I ignore him and dementedly start pulling things out of the wicker basket in the hall: gloves, trapper hats, fleecy Wellie Warmers, umbrellas, remnants of Christmas wrapping paper that survived my hungover New Year’s Day cleaning purge. Ping Pong, north London’s least affectionate tabby, pounces on a glove and kills it, shaking her head from side to side with the glove in her jaws. “How can a boot just disappear into thin air? How is this
possible
?”

“Mummy’s boot has made a break for it.” Ollie laughs and nuzzles his nose into Freddie’s blond brush of hair. “It’s passed through the portal into that world of lost things never to be found again.”

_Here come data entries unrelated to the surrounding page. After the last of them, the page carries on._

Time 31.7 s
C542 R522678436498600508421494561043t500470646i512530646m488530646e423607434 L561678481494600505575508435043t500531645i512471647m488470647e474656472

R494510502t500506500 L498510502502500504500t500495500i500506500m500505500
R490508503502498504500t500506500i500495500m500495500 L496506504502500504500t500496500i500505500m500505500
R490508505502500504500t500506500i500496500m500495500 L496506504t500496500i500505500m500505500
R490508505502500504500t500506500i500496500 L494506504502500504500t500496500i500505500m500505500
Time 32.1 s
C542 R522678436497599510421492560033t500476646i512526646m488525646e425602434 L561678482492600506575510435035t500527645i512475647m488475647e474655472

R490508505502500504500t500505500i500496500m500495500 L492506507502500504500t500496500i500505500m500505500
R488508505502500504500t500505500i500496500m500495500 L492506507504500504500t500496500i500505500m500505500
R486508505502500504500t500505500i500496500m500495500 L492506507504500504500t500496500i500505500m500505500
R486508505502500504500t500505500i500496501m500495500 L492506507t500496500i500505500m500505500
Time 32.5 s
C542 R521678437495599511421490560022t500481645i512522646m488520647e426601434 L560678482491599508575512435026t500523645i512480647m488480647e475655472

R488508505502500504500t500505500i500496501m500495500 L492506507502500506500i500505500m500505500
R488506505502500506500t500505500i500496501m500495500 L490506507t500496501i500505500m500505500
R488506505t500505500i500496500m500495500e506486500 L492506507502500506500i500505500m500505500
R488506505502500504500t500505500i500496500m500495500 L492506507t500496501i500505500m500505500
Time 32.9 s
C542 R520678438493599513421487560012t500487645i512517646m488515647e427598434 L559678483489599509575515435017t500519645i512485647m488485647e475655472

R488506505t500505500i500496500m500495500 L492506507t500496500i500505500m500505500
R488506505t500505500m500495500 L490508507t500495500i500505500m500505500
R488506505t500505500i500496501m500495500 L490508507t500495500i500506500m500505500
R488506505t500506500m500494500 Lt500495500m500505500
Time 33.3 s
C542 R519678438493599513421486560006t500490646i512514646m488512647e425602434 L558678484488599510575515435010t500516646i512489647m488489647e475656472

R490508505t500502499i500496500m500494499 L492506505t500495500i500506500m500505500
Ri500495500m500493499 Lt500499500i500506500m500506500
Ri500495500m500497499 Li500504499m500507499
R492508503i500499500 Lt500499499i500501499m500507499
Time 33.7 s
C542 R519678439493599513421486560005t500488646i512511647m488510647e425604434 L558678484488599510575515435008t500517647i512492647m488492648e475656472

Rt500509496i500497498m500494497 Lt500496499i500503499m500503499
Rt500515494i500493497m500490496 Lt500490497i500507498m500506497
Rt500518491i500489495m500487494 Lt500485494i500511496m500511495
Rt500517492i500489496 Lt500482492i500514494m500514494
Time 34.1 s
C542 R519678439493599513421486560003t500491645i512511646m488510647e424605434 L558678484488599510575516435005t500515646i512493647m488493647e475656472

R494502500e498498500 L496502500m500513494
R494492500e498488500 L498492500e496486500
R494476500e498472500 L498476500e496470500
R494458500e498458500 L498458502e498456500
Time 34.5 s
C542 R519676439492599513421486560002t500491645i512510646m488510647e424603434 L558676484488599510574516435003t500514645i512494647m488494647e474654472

“Like Doctor Who.” Freddie nods gravely.

“Like my sunglasses. Did you ever find those flash snowboarding sunglasses that your sis gave me for Christmas, Soph?”

I give him an exasperated look—he is constantly losing things, which is why I suspect him of playing a key role in the disappearance of the boot—and hop into the living room. “No, I didn’t.”

“What’s for me and Freddie’s dinner?”

Annoyed by this assumption—albeit a correct assumption—that I am in charge of all things fridge, cupboard and supermarket, I say nothing and bend down to look beneath our gray velvet sofa, the underworld where Lego bricks and hair balls breed.

“Soph? What’s for supper?”

“Last night’s lentil and hock soup in the fridge.”

“Aww. Can’t we have fish and chips?” asks Freddie. Ollie winks at him. And I know that they will have fish and chips, probably with an artery-fuzzing battered sausage and one of those pickled eggs that looks like a rude body part preserved in a jar.

“Aha!”
Lost object found. I grab a plastic segment of Hot Wheels track and determinedly prod my boot into my reach, then tug it on. My foot collides with something hard and sharp. Transformer. I zip the boot up over my skinny jean and it feels tight, too tight, like the waistline of my jeans, which have also miraculously shrunk. I know that my legs have been stuffed like a Christmas stocking with brandy cream, champagne truffles and mince pies. I know that some long, hard weeks of denial lie ahead of me and this is depressing. I hate dieting. It’s not in my nature. I’d like more of everything, more food, sex, sleep, shoes—and more time. Why am I always running out of time?